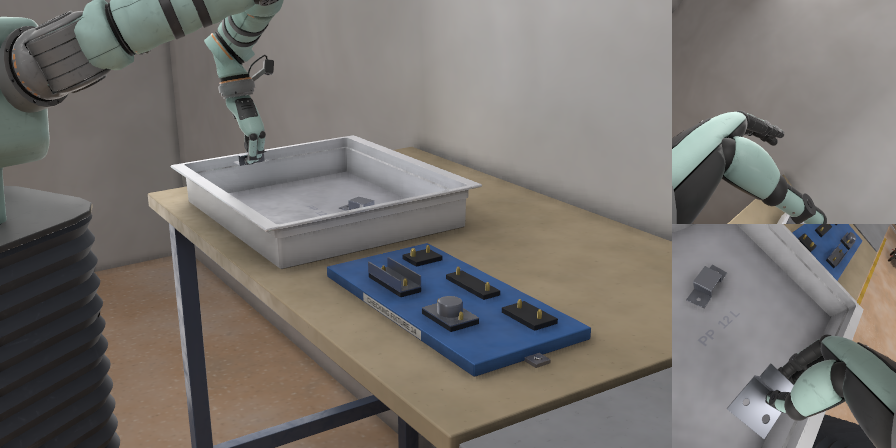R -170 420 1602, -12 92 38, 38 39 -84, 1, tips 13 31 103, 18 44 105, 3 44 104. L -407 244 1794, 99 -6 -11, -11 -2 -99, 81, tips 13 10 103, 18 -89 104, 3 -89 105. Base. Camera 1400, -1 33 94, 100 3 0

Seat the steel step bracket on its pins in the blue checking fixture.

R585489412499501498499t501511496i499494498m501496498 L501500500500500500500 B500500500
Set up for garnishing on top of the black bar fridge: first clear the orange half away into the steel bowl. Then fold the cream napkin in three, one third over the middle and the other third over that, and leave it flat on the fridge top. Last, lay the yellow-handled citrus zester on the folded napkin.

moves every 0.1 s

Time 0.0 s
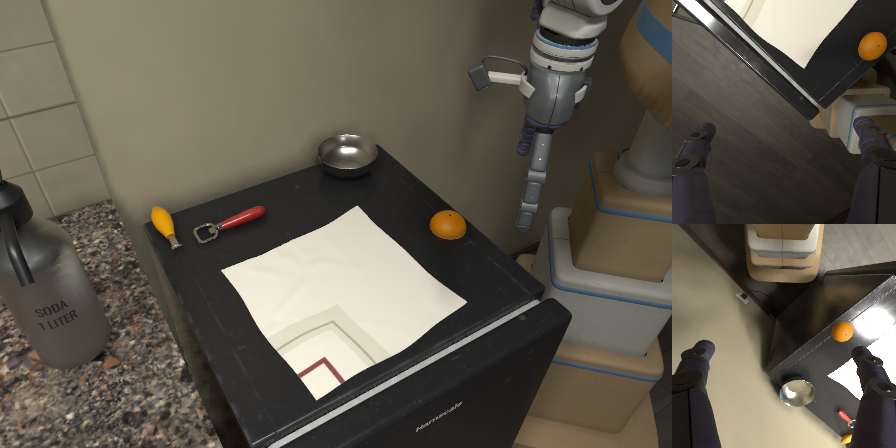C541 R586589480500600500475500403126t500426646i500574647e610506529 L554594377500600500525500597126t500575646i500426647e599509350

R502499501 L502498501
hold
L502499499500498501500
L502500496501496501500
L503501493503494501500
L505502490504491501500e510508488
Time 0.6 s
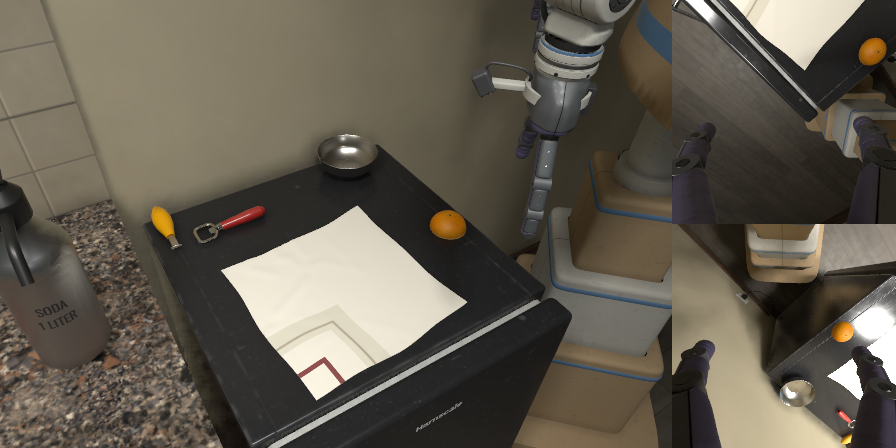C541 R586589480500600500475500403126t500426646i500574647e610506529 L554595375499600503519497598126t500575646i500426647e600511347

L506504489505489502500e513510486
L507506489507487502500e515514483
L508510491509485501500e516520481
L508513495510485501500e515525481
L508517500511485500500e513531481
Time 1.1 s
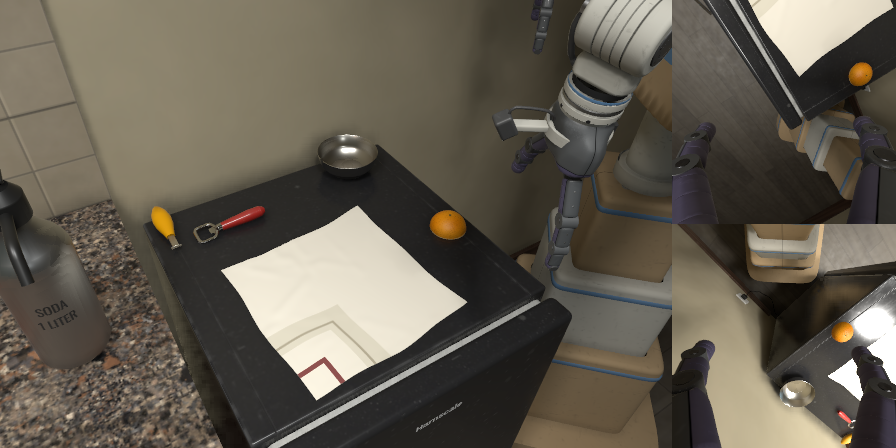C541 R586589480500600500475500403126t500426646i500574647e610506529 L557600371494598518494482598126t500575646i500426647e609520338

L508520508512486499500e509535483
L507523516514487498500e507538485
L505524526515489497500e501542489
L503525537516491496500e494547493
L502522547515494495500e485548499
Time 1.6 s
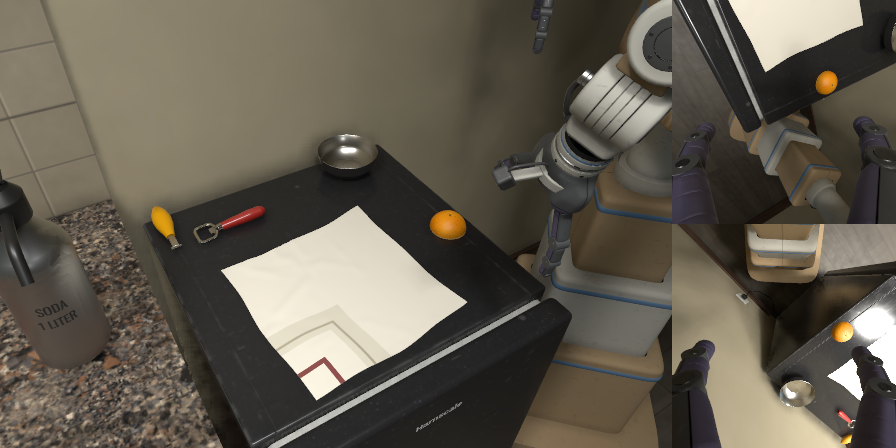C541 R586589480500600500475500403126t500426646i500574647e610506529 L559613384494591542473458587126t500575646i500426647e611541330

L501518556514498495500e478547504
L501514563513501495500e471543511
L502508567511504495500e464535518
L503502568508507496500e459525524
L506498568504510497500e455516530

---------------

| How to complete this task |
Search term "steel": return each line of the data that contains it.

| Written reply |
Seat the steel step bracket on its pins in the blue checking fixture.
Set up for garnishing on top of the black bar fridge: first clear the orange half away into the steel bowl. Then fold the cream napkin in three, one third over the middle and the other third over that, and leave it flat on the fridge top. Last, lay the yellow-handled citrus zester on the folded napkin.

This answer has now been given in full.